This guide covers everything you need to work with existing benchmarks in DecisionFocusedLearningBenchmarks.jl: generating datasets, assembling DFL pipeline components, applying algorithms, and evaluating results.
A benchmark bundles a problem family (an instance generator, a combinatorial solver, and a statistical model architecture) into a single object. It provides everything needed to run a Decision-Focused Learning experiment out of the box, without having to create each component from scratch. Three abstract types cover the main settings:
AbstractBenchmark: static problems (one instance, one decision)AbstractStochasticBenchmark{exogenous}: stochastic problems (type parameter indicates whether uncertainty is exogenous)AbstractDynamicBenchmark: sequential / multi-stage problems
The sections below explain what changes between these settings. For most purposes, start with a static benchmark to understand the core workflow.
Every benchmark exposes three key methods. For any static benchmark:
bench = ArgmaxBenchmark()
model = generate_statistical_model(bench; seed=0) # Flux model
maximizer = generate_maximizer(bench) # combinatorial oracle
dataset = generate_dataset(bench, 100; seed=0) # Vector{DataSample}generate_statistical_model: returns an untrained neural network that maps input featuresxto cost parametersθ.generate_maximizer: returns a callable(θ; context...) -> ythat solves the combinatorial problem given cost parameters.generate_dataset: returns labeled training data as aVector{DataSample}.

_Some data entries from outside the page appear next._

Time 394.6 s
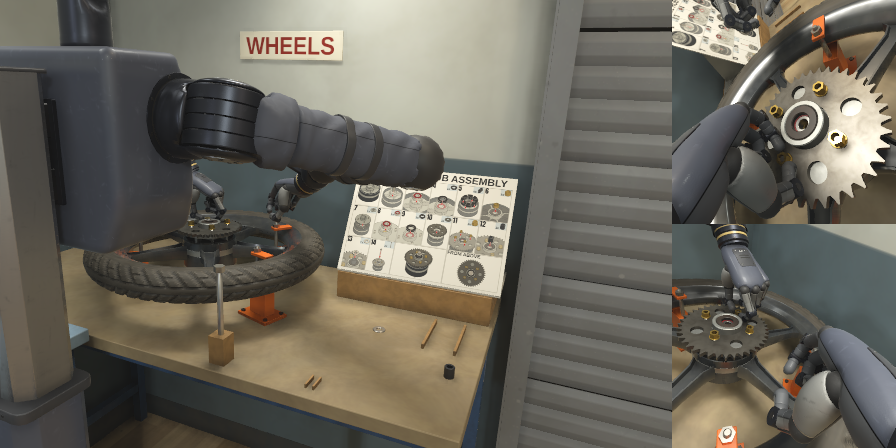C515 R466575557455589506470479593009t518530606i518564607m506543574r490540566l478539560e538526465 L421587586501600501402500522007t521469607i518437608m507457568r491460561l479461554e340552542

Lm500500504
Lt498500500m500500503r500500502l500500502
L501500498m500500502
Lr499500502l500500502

At inference time these two pieces compose naturally as an end-to-end policy:
θ = model(sample.x) # predict cost parameters
y = maximizer(θ; sample.context...) # solve the optimization problemAll data in the package is represented as DataSample objects.
| Field | Type | Description |
|---|---|---|
x |
any | Input features (fed to the statistical model) |
θ |
any | Intermediate cost parameters |
y |
any | Output decision / solution |
context |
NamedTuple |
Solver kwargs spread into maximizer(θ; sample.context...) |
extra |
NamedTuple |
Non-solver data (scenario, reward, step, …), never passed to the solver |
Not all fields are populated in every sample, depending on the setting. For convenience, named entries inside context and extra can be accessed directly on the sample via property forwarding:
sample.instance # looks up :instance in context first, then in extra
sample.scenario # looks up :scenario in context first, then in extraFor static benchmarks (<:AbstractBenchmark), generate_dataset may compute a default ground-truth label y if the benchmark implements it:
bench = ArgmaxBenchmark()
dataset = generate_dataset(bench, 100; seed=0) # Vector{DataSample} with x, y, contextYou can override the labels by providing a target_policy:
my_policy = sample -> DataSample(; sample.context..., x=sample.x, y=my_algorithm(sample.instance))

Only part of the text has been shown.